Lustre: Lustre: Build Version: 2.7.61-gb399b36-CHANGED-2.6.32-504.16.2.el6.x86_64
LNet: Added LNI 10.10.6.1@o2ib [54/1728/0/180]
LustreError: 4003:0:(brw_test.c:363:brw_server_rpc_done()) Bulk transfer to 12345-10.10.7.1@o2ib has failed: -108
LustreError: 4008:0:(brw_test.c:318:brw_client_done_rpc()) BRW RPC to 12345-10.10.7.5@o2ib failed with -4
LNet: 3969:0:(o2iblnd_cb.c:395:kiblnd_handle_rx()) PUT_NACK from 10.10.3.12@o2ib
LustreError: 4003:0:(brw_test.c:363:brw_server_rpc_done()) Skipped 1521 previous similar messages
LustreError: 4013:0:(conrpc.c:58:lstcon_rpc_done()) ASSERTION( crpc != ((void *)0) && rpc == crpc->crp_rpc ) failed: 
LustreError: 4013:0:(conrpc.c:58:lstcon_rpc_done()) LBUG
Pid: 4013, comm: lst_t_03_02

Call Trace:
 [<ffffffffa0695875>] libcfs_debug_dumpstack+0x55/0x80 [libcfs]
 [<ffffffffa0695e77>] lbug_with_loc+0x47/0xb0 [libcfs]

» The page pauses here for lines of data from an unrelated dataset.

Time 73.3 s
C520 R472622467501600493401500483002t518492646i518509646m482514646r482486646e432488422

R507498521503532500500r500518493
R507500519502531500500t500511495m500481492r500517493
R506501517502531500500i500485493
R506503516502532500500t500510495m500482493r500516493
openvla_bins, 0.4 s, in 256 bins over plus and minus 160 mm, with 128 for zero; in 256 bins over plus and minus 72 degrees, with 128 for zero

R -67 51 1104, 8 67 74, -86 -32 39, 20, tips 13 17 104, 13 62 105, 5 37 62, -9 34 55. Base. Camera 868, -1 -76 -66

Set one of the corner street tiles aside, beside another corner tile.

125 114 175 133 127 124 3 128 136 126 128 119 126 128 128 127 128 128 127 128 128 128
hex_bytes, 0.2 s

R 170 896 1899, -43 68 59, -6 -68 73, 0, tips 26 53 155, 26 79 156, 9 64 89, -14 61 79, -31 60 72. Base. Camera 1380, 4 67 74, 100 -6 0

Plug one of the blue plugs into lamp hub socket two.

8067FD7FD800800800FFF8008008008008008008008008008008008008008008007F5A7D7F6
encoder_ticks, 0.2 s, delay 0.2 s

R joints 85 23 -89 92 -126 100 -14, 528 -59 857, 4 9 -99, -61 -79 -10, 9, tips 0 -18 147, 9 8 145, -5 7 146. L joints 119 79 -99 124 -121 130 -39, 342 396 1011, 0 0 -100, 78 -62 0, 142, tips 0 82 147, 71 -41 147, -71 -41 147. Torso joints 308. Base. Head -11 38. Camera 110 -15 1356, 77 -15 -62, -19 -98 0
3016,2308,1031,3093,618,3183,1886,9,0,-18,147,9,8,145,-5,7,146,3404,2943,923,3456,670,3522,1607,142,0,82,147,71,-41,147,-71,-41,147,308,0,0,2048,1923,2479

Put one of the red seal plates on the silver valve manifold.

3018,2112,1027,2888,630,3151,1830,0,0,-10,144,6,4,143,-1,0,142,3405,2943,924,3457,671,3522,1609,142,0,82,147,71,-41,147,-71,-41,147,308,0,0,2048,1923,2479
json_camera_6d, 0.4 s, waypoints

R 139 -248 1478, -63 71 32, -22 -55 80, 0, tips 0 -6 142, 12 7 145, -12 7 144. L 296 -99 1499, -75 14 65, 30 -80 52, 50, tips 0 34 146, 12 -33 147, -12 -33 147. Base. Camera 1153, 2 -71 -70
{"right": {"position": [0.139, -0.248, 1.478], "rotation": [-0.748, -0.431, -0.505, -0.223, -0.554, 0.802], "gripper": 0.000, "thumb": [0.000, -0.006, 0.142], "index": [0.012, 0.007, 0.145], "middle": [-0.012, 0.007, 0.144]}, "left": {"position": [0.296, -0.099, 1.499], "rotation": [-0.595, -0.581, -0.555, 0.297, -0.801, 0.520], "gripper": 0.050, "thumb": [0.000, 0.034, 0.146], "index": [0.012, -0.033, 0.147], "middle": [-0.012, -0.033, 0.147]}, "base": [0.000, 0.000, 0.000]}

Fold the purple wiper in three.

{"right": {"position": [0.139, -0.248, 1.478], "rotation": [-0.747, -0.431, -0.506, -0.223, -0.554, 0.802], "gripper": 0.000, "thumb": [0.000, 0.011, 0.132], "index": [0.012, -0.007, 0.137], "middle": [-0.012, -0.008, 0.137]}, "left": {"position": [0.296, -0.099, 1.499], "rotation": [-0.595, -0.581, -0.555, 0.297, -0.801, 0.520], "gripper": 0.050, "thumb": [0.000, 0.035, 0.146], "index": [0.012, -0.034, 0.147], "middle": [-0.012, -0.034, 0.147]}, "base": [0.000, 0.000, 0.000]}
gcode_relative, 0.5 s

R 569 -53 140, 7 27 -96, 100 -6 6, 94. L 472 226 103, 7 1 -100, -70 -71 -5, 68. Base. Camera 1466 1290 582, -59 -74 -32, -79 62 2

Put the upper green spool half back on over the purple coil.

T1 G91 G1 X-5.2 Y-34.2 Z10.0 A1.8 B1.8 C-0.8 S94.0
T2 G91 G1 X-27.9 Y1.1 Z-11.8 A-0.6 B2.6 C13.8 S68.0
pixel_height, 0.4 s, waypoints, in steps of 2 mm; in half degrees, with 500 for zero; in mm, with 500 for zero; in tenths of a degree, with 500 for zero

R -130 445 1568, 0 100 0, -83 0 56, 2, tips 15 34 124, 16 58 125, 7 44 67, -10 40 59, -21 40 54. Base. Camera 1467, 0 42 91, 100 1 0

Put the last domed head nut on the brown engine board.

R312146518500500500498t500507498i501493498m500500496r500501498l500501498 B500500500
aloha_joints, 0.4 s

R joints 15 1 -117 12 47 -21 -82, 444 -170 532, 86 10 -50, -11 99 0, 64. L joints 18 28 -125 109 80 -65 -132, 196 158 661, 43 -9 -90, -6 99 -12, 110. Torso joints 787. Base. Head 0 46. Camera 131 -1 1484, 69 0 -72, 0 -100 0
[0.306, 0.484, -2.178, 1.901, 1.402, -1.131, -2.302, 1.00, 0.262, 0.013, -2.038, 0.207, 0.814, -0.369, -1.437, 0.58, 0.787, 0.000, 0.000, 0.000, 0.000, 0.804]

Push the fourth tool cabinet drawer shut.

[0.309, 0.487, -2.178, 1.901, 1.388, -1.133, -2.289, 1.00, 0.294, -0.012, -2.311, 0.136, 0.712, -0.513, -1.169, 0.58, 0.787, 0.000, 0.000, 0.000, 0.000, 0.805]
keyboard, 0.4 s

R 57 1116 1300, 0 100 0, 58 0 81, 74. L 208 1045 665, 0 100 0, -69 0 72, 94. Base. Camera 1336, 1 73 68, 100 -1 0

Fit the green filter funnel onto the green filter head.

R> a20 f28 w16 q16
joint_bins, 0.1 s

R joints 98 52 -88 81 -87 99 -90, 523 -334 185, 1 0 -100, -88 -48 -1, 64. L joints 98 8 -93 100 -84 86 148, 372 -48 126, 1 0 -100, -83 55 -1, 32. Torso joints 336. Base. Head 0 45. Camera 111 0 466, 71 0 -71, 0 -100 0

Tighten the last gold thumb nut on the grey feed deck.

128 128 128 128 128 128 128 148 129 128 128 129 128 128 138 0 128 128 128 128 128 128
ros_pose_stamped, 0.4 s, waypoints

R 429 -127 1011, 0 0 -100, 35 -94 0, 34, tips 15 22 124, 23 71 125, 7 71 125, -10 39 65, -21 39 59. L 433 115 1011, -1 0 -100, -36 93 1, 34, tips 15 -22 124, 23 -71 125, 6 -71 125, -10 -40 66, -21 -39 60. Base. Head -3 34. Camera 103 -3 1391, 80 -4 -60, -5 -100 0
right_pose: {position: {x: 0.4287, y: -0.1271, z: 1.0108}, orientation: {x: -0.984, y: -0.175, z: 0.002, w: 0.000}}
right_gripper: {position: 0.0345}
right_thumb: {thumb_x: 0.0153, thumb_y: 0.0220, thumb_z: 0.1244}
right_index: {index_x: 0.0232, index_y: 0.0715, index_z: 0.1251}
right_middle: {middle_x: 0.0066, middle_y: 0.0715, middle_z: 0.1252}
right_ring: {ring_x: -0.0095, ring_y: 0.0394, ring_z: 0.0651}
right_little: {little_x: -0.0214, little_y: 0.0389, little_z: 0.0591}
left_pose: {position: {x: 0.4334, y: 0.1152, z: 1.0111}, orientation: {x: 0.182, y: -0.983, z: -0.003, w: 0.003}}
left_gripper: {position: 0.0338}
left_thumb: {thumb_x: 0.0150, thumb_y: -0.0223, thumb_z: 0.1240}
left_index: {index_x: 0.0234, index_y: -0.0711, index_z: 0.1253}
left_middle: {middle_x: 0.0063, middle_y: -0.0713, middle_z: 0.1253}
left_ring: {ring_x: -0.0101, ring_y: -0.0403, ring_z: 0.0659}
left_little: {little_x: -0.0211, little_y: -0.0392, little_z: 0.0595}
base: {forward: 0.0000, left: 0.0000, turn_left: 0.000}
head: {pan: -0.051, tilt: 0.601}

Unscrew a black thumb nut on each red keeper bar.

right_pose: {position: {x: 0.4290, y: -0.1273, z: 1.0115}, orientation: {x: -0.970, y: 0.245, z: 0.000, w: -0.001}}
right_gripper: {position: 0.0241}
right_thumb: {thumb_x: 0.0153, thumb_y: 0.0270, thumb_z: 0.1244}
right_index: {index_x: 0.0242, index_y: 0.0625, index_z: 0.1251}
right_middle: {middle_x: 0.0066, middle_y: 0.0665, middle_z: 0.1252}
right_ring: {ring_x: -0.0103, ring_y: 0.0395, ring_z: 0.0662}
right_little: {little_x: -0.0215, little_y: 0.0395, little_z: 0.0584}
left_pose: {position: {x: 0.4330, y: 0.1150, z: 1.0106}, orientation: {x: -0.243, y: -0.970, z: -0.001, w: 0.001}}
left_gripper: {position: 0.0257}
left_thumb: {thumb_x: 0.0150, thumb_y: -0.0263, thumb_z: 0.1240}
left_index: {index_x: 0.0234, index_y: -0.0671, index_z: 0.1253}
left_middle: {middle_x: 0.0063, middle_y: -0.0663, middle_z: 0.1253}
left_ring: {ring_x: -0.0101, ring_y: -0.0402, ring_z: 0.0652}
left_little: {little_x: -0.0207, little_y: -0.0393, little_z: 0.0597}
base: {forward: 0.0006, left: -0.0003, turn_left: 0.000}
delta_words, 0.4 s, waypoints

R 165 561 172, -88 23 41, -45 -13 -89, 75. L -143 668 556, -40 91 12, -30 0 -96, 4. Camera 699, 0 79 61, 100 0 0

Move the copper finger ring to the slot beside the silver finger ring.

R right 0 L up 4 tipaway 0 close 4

 [<ffffffffa0d18664>] lstcon_rpc_done+0x124/0x190 [lnet_selftest]
 [<ffffffffa0d28d85>] srpc_client_rpc_done+0xd5/0x300 [lnet_selftest]
 [<ffffffff81529e1e>] ? thread_return+0x4e/0x7d0
 [<ffffffffa0d29708>] srpc_send_rpc+0x408/0x850 [lnet_selftest]
 [<ffffffffa0d1dfb3>] swi_wi_action+0x13/0x20 [lnet_selftest]
 [<ffffffffa06abcf2>] cfs_wi_scheduler+0x132/0x460 [libcfs]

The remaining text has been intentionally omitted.